YOUR SOLIN GENERATED RECIPE
Creamy Herb Chicken and Dumplings
Tender chicken breast and fluffy whole wheat dumplings simmered in a velvety herb-infused broth with colorful root vegetables for a comforting, savory finish.
INGREDIENTS
3 oz chicken breast
0.25 cup whole wheat flour
0.5 tsp baking powder
1 tsp olive oil
0.5 cup carrots
0.5 cup celery
0.5 cup yellow onion
1 cup chicken bone broth
0.25 cup plain Greek yogurt
0.25 tsp dried thyme
0.25 tsp sea salt
0.25 tsp black pepper
1 tbsp fresh parsley
2 tbsp water
PREPARATION
Heat the olive oil in a medium pot over medium heat and sauté the diced onion, carrots, and celery until the vegetables are softened.
Add the diced chicken breast, sea salt, black pepper, and dried thyme to the pot, cooking until the chicken is lightly browned on all sides.
Pour in the chicken bone broth and bring the mixture to a gentle simmer.

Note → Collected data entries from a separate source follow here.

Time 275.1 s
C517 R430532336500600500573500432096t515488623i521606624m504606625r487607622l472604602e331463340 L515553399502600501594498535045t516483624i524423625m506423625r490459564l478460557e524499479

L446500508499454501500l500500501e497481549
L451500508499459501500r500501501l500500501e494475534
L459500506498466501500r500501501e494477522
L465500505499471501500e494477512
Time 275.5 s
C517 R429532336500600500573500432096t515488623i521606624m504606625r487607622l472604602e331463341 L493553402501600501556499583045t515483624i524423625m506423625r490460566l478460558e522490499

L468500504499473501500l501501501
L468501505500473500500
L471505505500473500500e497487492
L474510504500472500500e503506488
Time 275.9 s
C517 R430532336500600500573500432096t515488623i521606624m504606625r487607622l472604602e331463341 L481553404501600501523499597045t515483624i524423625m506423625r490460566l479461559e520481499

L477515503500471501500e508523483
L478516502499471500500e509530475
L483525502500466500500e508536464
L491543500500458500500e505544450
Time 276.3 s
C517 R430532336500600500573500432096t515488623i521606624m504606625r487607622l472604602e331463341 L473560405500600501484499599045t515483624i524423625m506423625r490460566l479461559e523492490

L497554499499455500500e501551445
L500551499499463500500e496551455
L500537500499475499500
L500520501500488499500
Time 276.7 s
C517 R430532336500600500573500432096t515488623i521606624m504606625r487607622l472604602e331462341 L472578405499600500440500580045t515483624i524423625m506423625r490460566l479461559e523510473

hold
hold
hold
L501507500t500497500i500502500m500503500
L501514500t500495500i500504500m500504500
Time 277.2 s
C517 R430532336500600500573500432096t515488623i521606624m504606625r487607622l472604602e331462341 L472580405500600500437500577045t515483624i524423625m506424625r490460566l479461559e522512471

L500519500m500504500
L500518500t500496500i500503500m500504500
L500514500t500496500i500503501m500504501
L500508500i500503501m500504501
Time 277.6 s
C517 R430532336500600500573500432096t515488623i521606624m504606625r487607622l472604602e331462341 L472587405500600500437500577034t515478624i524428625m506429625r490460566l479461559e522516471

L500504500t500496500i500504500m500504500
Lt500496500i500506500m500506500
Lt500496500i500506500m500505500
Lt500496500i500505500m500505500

In a small mixing bowl, whisk together the whole wheat flour and baking powder, then stir in the water until a thick dough forms.
Drop small spoonfuls of the dough into the simmering broth, cover the pot with a lid, and cook for 10 minutes until the dumplings are puffed and cooked through.
Remove the pot from the heat and gently stir in the Greek yogurt and fresh parsley until the sauce is creamy and well combined.